The authors evaluate different training data compositions for OmniLotte, finding that a mix of 70% Lottie and 30% SVG data yields the best performance across both Text-to-Lottie and Text-Image-to-Lottie tasks. This balanced approach improves object and motion alignment while maintaining visual quality, as measured by FVD and CLIP scores. Results indicate that moderate SVG integration enhances geometric understanding without compromising motion complexity.

The authors use automated metrics like Object Alignment and Motion Alignment to evaluate generated animations, and these metrics show strong positive correlation with human judgments across geometric fidelity and animation quality. Results indicate that their proposed metrics are more effective than CLIP or FVD at capturing human-perceived quality, validating their use for automated evaluation.
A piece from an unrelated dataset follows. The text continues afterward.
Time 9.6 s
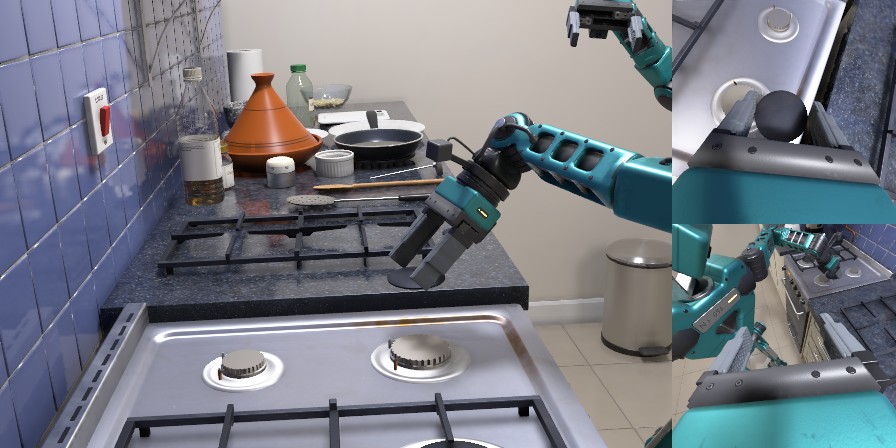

The authors use OmniLotte to generate Lottie animations from text, text-image, and video inputs, comparing it against multiple baselines including commercial tools and large language models. Results show OmniLotte consistently achieves the highest success rates and outperforms others on key metrics like FVD, object alignment, and motion alignment, while maintaining efficient generation speed. Its structured tokenizer and targeted training enable reliable, high-fidelity vector animation output across all input modalities.
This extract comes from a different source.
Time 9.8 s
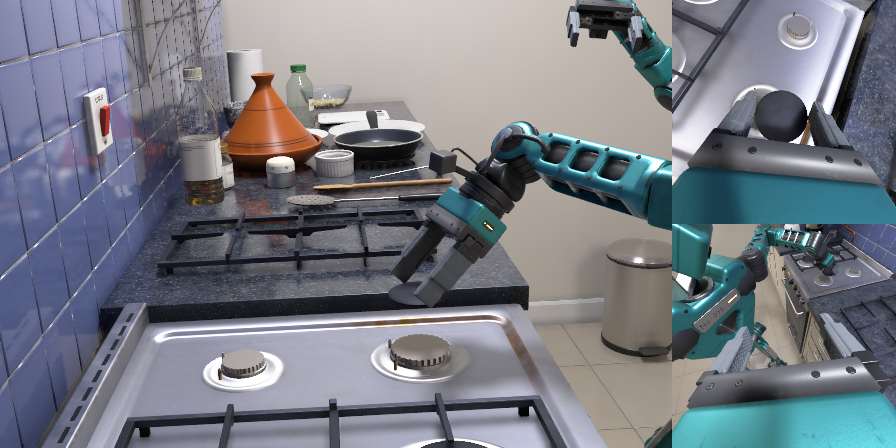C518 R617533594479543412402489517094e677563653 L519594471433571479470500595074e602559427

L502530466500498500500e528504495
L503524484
The authors use OmniLotte to generate Lottie animations from text, text-image, and video inputs, consistently outperforming baselines across success rates, visual quality, and motion alignment. Results show that OmniLotte achieves the highest scores in most metrics, particularly in motion fidelity and token efficiency, while maintaining strong performance on both real and synthetic data. The method also demonstrates superior reliability and speed compared to optimization-based and general-purpose VLM approaches.